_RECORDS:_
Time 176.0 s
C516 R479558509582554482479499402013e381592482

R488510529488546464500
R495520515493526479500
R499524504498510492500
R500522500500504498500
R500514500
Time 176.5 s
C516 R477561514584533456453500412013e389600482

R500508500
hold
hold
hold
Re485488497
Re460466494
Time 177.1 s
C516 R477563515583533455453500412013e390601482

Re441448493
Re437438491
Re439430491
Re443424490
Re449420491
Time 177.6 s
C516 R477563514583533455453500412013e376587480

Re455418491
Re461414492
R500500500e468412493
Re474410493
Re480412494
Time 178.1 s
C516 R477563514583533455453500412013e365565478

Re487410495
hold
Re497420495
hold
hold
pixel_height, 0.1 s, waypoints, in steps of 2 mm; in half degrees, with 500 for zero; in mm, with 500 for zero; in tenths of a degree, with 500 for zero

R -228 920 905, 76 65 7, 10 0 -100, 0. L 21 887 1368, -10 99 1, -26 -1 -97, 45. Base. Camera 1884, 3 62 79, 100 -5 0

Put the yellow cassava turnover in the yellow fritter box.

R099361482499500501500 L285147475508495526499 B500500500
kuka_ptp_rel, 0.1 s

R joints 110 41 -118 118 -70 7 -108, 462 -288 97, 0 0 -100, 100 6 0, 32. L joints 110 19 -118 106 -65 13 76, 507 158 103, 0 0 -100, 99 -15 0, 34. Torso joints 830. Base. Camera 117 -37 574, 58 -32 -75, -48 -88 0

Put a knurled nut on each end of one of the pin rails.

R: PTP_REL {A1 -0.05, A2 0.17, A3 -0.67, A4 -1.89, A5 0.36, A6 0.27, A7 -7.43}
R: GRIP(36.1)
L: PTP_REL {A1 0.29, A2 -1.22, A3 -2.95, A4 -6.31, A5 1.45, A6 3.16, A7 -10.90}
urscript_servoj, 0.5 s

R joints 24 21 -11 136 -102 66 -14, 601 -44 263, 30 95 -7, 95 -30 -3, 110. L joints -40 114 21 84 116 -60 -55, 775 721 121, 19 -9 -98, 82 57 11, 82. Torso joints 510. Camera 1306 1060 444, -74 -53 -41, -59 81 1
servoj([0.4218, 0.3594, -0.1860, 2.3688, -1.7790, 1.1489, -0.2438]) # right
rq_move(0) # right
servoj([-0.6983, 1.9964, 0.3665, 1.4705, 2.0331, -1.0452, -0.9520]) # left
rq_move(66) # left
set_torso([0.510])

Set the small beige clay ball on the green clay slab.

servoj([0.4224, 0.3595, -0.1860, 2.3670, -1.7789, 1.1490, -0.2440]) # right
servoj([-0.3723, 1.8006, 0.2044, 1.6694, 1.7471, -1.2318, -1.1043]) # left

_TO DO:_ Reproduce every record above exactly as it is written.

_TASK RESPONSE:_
Time 176.0 s
C516 R479558509582554482479499402013e381592482

R488510529488546464500
R495520515493526479500
R499524504498510492500
R500522500500504498500
R500514500
Time 176.5 s
C516 R477561514584533456453500412013e389600482

R500508500
hold
hold
hold
Re485488497
Re460466494
Time 177.1 s
C516 R477563515583533455453500412013e390601482

Re441448493
Re437438491
Re439430491
Re443424490
Re449420491
Time 177.6 s
C516 R477563514583533455453500412013e376587480

Re455418491
Re461414492
R500500500e468412493
Re474410493
Re480412494
Time 178.1 s
C516 R477563514583533455453500412013e365565478

Re487410495
hold
Re497420495
hold
hold
pixel_height, 0.1 s, waypoints, in steps of 2 mm; in half degrees, with 500 for zero; in mm, with 500 for zero; in tenths of a degree, with 500 for zero

R -228 920 905, 76 65 7, 10 0 -100, 0. L 21 887 1368, -10 99 1, -26 -1 -97, 45. Base. Camera 1884, 3 62 79, 100 -5 0

Put the yellow cassava turnover in the yellow fritter box.

R099361482499500501500 L285147475508495526499 B500500500
kuka_ptp_rel, 0.1 s

R joints 110 41 -118 118 -70 7 -108, 462 -288 97, 0 0 -100, 100 6 0, 32. L joints 110 19 -118 106 -65 13 76, 507 158 103, 0 0 -100, 99 -15 0, 34. Torso joints 830. Base. Camera 117 -37 574, 58 -32 -75, -48 -88 0

Put a knurled nut on each end of one of the pin rails.

R: PTP_REL {A1 -0.05, A2 0.17, A3 -0.67, A4 -1.89, A5 0.36, A6 0.27, A7 -7.43}
R: GRIP(36.1)
L: PTP_REL {A1 0.29, A2 -1.22, A3 -2.95, A4 -6.31, A5 1.45, A6 3.16, A7 -10.90}
urscript_servoj, 0.5 s

R joints 24 21 -11 136 -102 66 -14, 601 -44 263, 30 95 -7, 95 -30 -3, 110. L joints -40 114 21 84 116 -60 -55, 775 721 121, 19 -9 -98, 82 57 11, 82. Torso joints 510. Camera 1306 1060 444, -74 -53 -41, -59 81 1
servoj([0.4218, 0.3594, -0.1860, 2.3688, -1.7790, 1.1489, -0.2438]) # right
rq_move(0) # right
servoj([-0.6983, 1.9964, 0.3665, 1.4705, 2.0331, -1.0452, -0.9520]) # left
rq_move(66) # left
set_torso([0.510])

Set the small beige clay ball on the green clay slab.

servoj([0.4224, 0.3595, -0.1860, 2.3670, -1.7789, 1.1490, -0.2440]) # right
servoj([-0.3723, 1.8006, 0.2044, 1.6694, 1.7471, -1.2318, -1.1043]) # left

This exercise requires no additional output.